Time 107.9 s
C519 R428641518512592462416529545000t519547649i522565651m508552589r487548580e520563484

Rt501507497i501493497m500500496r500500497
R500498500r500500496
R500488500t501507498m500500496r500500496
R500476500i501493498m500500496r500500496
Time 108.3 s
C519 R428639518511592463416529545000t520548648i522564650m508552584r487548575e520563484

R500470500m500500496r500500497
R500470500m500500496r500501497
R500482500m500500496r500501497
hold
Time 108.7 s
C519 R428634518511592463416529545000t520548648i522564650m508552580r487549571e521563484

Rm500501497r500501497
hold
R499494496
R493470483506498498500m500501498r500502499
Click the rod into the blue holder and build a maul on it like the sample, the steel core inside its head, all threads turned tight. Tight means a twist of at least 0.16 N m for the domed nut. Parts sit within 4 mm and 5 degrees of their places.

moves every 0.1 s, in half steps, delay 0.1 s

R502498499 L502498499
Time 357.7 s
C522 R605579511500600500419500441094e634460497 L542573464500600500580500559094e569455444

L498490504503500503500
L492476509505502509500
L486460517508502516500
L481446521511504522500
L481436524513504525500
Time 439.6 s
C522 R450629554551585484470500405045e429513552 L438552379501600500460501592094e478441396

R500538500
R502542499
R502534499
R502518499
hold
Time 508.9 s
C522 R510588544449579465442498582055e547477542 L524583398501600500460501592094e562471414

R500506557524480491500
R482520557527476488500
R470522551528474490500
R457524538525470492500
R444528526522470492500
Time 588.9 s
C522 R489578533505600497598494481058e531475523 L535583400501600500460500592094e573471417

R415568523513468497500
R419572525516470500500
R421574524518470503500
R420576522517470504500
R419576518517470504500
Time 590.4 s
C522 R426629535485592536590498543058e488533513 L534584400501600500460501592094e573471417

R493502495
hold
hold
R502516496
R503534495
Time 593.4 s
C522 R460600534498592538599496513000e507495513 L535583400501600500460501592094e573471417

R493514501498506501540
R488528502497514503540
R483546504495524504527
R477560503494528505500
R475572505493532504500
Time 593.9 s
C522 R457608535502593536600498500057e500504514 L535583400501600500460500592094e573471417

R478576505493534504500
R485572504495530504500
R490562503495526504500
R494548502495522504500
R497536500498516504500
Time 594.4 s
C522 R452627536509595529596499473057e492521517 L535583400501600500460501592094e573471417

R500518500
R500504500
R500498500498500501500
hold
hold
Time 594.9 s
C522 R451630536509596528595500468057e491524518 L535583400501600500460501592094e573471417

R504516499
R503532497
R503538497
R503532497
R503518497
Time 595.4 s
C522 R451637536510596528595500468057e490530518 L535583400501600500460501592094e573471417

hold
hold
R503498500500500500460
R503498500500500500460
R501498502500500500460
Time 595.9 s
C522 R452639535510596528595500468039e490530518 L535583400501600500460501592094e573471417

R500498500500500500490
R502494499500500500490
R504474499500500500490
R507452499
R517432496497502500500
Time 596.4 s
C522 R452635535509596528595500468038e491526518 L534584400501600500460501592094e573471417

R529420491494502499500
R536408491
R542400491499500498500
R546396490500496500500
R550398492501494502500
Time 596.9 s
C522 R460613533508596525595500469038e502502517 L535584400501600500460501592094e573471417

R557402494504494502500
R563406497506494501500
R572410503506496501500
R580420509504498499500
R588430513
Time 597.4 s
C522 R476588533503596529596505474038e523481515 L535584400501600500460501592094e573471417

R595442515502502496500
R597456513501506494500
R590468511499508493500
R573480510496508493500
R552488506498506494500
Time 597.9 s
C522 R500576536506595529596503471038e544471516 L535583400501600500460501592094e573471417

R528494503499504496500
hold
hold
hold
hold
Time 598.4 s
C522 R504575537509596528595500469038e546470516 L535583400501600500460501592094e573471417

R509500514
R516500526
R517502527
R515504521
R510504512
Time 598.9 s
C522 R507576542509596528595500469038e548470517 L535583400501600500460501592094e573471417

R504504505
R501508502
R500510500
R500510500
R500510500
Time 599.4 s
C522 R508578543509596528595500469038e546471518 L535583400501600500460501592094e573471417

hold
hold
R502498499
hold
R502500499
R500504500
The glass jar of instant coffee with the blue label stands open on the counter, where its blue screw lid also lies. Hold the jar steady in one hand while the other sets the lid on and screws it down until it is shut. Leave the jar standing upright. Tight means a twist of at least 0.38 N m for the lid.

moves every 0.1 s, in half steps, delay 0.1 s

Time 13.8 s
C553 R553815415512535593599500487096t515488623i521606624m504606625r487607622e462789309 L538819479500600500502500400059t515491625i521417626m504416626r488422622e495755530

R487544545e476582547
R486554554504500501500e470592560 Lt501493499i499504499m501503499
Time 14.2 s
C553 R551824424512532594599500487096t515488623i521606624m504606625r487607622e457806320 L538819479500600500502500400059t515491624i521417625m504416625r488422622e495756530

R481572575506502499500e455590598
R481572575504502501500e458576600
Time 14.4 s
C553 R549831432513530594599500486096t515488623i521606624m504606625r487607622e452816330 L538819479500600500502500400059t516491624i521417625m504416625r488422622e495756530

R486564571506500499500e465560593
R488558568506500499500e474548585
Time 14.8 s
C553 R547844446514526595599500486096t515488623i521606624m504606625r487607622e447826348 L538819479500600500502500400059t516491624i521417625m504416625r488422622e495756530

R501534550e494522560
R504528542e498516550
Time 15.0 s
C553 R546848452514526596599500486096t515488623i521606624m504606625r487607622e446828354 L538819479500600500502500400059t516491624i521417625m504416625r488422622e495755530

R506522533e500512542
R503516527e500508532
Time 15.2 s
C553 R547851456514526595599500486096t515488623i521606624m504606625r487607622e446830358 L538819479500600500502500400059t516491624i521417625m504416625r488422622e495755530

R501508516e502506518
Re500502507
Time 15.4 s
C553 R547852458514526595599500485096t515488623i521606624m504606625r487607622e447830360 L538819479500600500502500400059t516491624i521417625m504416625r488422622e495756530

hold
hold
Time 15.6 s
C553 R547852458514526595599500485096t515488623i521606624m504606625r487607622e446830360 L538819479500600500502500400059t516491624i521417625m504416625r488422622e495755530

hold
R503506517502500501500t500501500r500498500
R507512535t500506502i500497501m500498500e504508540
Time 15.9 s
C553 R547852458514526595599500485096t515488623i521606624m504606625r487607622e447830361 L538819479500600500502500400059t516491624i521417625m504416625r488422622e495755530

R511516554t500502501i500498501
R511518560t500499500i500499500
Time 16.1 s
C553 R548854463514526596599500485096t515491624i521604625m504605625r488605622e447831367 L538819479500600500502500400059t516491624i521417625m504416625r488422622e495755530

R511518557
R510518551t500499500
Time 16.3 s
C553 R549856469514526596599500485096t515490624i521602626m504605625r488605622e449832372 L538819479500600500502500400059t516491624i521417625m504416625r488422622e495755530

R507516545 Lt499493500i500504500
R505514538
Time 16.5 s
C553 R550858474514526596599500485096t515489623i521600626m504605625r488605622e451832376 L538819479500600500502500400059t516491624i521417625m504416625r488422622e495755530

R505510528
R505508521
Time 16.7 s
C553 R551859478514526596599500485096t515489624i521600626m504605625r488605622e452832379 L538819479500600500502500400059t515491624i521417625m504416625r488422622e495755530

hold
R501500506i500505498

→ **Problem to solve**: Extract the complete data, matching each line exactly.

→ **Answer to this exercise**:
Time 107.9 s
C519 R428641518512592462416529545000t519547649i522565651m508552589r487548580e520563484

Rt501507497i501493497m500500496r500500497
R500498500r500500496
R500488500t501507498m500500496r500500496
R500476500i501493498m500500496r500500496
Time 108.3 s
C519 R428639518511592463416529545000t520548648i522564650m508552584r487548575e520563484

R500470500m500500496r500500497
R500470500m500500496r500501497
R500482500m500500496r500501497
hold
Time 108.7 s
C519 R428634518511592463416529545000t520548648i522564650m508552580r487549571e521563484

Rm500501497r500501497
hold
R499494496
R493470483506498498500m500501498r500502499
Click the rod into the blue holder and build a maul on it like the sample, the steel core inside its head, all threads turned tight. Tight means a twist of at least 0.16 N m for the domed nut. Parts sit within 4 mm and 5 degrees of their places.

moves every 0.1 s, in half steps, delay 0.1 s

R502498499 L502498499
Time 357.7 s
C522 R605579511500600500419500441094e634460497 L542573464500600500580500559094e569455444

L498490504503500503500
L492476509505502509500
L486460517508502516500
L481446521511504522500
L481436524513504525500
Time 439.6 s
C522 R450629554551585484470500405045e429513552 L438552379501600500460501592094e478441396

R500538500
R502542499
R502534499
R502518499
hold
Time 508.9 s
C522 R510588544449579465442498582055e547477542 L524583398501600500460501592094e562471414

R500506557524480491500
R482520557527476488500
R470522551528474490500
R457524538525470492500
R444528526522470492500
Time 588.9 s
C522 R489578533505600497598494481058e531475523 L535583400501600500460500592094e573471417

R415568523513468497500
R419572525516470500500
R421574524518470503500
R420576522517470504500
R419576518517470504500
Time 590.4 s
C522 R426629535485592536590498543058e488533513 L534584400501600500460501592094e573471417

R493502495
hold
hold
R502516496
R503534495
Time 593.4 s
C522 R460600534498592538599496513000e507495513 L535583400501600500460501592094e573471417

R493514501498506501540
R488528502497514503540
R483546504495524504527
R477560503494528505500
R475572505493532504500
Time 593.9 s
C522 R457608535502593536600498500057e500504514 L535583400501600500460500592094e573471417

R478576505493534504500
R485572504495530504500
R490562503495526504500
R494548502495522504500
R497536500498516504500
Time 594.4 s
C522 R452627536509595529596499473057e492521517 L535583400501600500460501592094e573471417

R500518500
R500504500
R500498500498500501500
hold
hold
Time 594.9 s
C522 R451630536509596528595500468057e491524518 L535583400501600500460501592094e573471417

R504516499
R503532497
R503538497
R503532497
R503518497
Time 595.4 s
C522 R451637536510596528595500468057e490530518 L535583400501600500460501592094e573471417

hold
hold
R503498500500500500460
R503498500500500500460
R501498502500500500460
Time 595.9 s
C522 R452639535510596528595500468039e490530518 L535583400501600500460501592094e573471417

R500498500500500500490
R502494499500500500490
R504474499500500500490
R507452499
R517432496497502500500
Time 596.4 s
C522 R452635535509596528595500468038e491526518 L534584400501600500460501592094e573471417

R529420491494502499500
R536408491
R542400491499500498500
R546396490500496500500
R550398492501494502500
Time 596.9 s
C522 R460613533508596525595500469038e502502517 L535584400501600500460501592094e573471417

R557402494504494502500
R563406497506494501500
R572410503506496501500
R580420509504498499500
R588430513
Time 597.4 s
C522 R476588533503596529596505474038e523481515 L535584400501600500460501592094e573471417

R595442515502502496500
R597456513501506494500
R590468511499508493500
R573480510496508493500
R552488506498506494500
Time 597.9 s
C522 R500576536506595529596503471038e544471516 L535583400501600500460501592094e573471417

R528494503499504496500
hold
hold
hold
hold
Time 598.4 s
C522 R504575537509596528595500469038e546470516 L535583400501600500460501592094e573471417

R509500514
R516500526
R517502527
R515504521
R510504512
Time 598.9 s
C522 R507576542509596528595500469038e548470517 L535583400501600500460501592094e573471417

R504504505
R501508502
R500510500
R500510500
R500510500
Time 599.4 s
C522 R508578543509596528595500469038e546471518 L535583400501600500460501592094e573471417

hold
hold
R502498499
hold
R502500499
R500504500
The glass jar of instant coffee with the blue label stands open on the counter, where its blue screw lid also lies. Hold the jar steady in one hand while the other sets the lid on and screws it down until it is shut. Leave the jar standing upright. Tight means a twist of at least 0.38 N m for the lid.

moves every 0.1 s, in half steps, delay 0.1 s

Time 13.8 s
C553 R553815415512535593599500487096t515488623i521606624m504606625r487607622e462789309 L538819479500600500502500400059t515491625i521417626m504416626r488422622e495755530

R487544545e476582547
R486554554504500501500e470592560 Lt501493499i499504499m501503499
Time 14.2 s
C553 R551824424512532594599500487096t515488623i521606624m504606625r487607622e457806320 L538819479500600500502500400059t515491624i521417625m504416625r488422622e495756530

R481572575506502499500e455590598
R481572575504502501500e458576600
Time 14.4 s
C553 R549831432513530594599500486096t515488623i521606624m504606625r487607622e452816330 L538819479500600500502500400059t516491624i521417625m504416625r488422622e495756530

R486564571506500499500e465560593
R488558568506500499500e474548585
Time 14.8 s
C553 R547844446514526595599500486096t515488623i521606624m504606625r487607622e447826348 L538819479500600500502500400059t516491624i521417625m504416625r488422622e495756530

R501534550e494522560
R504528542e498516550
Time 15.0 s
C553 R546848452514526596599500486096t515488623i521606624m504606625r487607622e446828354 L538819479500600500502500400059t516491624i521417625m504416625r488422622e495755530

R506522533e500512542
R503516527e500508532
Time 15.2 s
C553 R547851456514526595599500486096t515488623i521606624m504606625r487607622e446830358 L538819479500600500502500400059t516491624i521417625m504416625r488422622e495755530

R501508516e502506518
Re500502507
Time 15.4 s
C553 R547852458514526595599500485096t515488623i521606624m504606625r487607622e447830360 L538819479500600500502500400059t516491624i521417625m504416625r488422622e495756530

hold
hold
Time 15.6 s
C553 R547852458514526595599500485096t515488623i521606624m504606625r487607622e446830360 L538819479500600500502500400059t516491624i521417625m504416625r488422622e495755530

hold
R503506517502500501500t500501500r500498500
R507512535t500506502i500497501m500498500e504508540
Time 15.9 s
C553 R547852458514526595599500485096t515488623i521606624m504606625r487607622e447830361 L538819479500600500502500400059t516491624i521417625m504416625r488422622e495755530

R511516554t500502501i500498501
R511518560t500499500i500499500
Time 16.1 s
C553 R548854463514526596599500485096t515491624i521604625m504605625r488605622e447831367 L538819479500600500502500400059t516491624i521417625m504416625r488422622e495755530

R511518557
R510518551t500499500
Time 16.3 s
C553 R549856469514526596599500485096t515490624i521602626m504605625r488605622e449832372 L538819479500600500502500400059t516491624i521417625m504416625r488422622e495755530

R507516545 Lt499493500i500504500
R505514538
Time 16.5 s
C553 R550858474514526596599500485096t515489623i521600626m504605625r488605622e451832376 L538819479500600500502500400059t516491624i521417625m504416625r488422622e495755530

R505510528
R505508521
Time 16.7 s
C553 R551859478514526596599500485096t515489624i521600626m504605625r488605622e452832379 L538819479500600500502500400059t515491624i521417625m504416625r488422622e495755530

hold
R501500506i500505498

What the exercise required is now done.